Friday, June 25, 2010

To help make their graduates more attractive in a highly-competitive job market, and protect their own reputations, law schools across the country are inflating their grading systems. Schools taking this approach include Loyola Law School in Los Angeles, New York University, Georgetown, Golden Gate University and Tulane University. Similarly, UCLA, University of California Hastings College of the Law and the University of Southern California have made their grading curves more lenient. In July, Loyola Law School will add .333 points to each student’s grades, applied retroactively.

 
Some topnotch schools—Harvard, Stanford, Yale and University of California-Berkeley—have done away with grades altogether, replacing them with pass/fail systems.

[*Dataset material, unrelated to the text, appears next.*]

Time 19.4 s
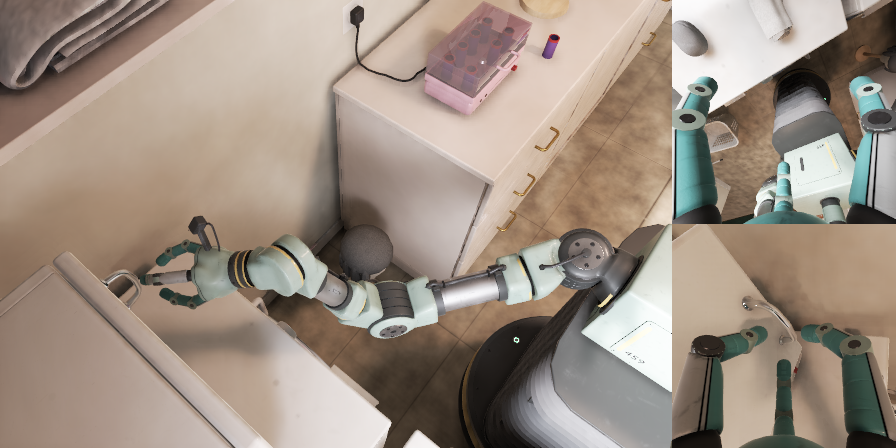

Writing in The New York Times, Catharine Rampell noted, “This new grading system also makes it harder for employers to distinguish the wheat from the chaff, which means more students can get a shot at a competitive interview.”
-Noel Brinkerhoff
 
In Law Schools, Grades Go Up, Just Like That (by Catherine Rampell, New York Times)

Comments

Ruth Carter 13 years ago
I absolutely support law schools doing away with grades and making everything pass/fail, with an option to give honors to students in the top 10% in a given subject area. This will make it harder for employers to differentiate between job applicants; however it will put the pressure on law students to distinguish themselves: bit.ly/agAp3V.